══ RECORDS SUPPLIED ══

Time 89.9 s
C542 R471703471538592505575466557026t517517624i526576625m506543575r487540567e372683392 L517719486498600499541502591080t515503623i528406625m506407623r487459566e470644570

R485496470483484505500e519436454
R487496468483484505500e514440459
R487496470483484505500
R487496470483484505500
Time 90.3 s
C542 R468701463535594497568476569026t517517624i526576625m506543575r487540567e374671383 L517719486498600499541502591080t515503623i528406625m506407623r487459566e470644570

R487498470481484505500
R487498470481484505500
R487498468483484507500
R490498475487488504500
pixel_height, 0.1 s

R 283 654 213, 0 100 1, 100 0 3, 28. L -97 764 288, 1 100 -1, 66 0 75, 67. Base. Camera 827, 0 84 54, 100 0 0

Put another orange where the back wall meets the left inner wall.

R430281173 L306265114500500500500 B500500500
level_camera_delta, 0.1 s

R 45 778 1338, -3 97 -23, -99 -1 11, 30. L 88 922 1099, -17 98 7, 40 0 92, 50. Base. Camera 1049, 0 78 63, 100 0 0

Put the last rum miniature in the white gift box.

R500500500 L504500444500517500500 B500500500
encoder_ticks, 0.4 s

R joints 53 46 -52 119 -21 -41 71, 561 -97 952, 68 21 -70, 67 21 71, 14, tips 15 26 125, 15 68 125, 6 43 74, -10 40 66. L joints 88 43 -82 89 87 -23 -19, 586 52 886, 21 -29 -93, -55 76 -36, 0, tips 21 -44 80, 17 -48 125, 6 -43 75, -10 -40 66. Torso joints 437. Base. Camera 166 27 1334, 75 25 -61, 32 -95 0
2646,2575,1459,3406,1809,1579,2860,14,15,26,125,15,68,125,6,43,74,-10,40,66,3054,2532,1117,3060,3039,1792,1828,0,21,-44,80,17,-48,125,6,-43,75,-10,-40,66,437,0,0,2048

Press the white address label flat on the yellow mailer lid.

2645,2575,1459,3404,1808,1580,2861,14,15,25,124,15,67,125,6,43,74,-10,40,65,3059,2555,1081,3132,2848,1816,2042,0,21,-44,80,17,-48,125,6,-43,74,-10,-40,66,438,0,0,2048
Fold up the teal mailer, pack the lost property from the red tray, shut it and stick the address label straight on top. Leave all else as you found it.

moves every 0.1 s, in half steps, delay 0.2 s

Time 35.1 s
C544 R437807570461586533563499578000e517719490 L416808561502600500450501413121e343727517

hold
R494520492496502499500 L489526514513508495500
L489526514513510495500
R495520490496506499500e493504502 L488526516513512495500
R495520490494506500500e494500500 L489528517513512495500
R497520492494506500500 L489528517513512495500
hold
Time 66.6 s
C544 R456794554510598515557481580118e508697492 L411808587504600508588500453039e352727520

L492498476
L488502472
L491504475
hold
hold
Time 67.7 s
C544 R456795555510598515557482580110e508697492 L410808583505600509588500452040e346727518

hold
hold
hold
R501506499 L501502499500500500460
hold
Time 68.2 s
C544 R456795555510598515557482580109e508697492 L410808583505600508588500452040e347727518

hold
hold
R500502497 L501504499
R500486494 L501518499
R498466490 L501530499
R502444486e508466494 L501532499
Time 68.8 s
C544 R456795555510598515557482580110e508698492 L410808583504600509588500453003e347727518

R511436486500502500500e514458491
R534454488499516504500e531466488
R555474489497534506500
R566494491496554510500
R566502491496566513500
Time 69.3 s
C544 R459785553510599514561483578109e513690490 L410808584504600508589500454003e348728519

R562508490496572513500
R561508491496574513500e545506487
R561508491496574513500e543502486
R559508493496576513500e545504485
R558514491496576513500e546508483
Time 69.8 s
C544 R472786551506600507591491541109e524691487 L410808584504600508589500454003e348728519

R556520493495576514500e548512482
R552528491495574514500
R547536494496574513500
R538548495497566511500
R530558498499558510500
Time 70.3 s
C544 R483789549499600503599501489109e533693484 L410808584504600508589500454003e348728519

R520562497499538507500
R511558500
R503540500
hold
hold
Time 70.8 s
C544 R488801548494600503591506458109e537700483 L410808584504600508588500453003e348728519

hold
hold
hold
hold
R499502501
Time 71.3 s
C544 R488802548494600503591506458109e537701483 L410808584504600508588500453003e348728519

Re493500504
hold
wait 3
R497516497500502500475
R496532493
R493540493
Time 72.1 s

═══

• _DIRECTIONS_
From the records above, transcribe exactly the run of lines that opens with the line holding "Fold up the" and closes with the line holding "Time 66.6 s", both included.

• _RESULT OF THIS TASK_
Fold up the teal mailer, pack the lost property from the red tray, shut it and stick the address label straight on top. Leave all else as you found it.

moves every 0.1 s, in half steps, delay 0.2 s

Time 35.1 s
C544 R437807570461586533563499578000e517719490 L416808561502600500450501413121e343727517

hold
R494520492496502499500 L489526514513508495500
L489526514513510495500
R495520490496506499500e493504502 L488526516513512495500
R495520490494506500500e494500500 L489528517513512495500
R497520492494506500500 L489528517513512495500
hold
Time 66.6 s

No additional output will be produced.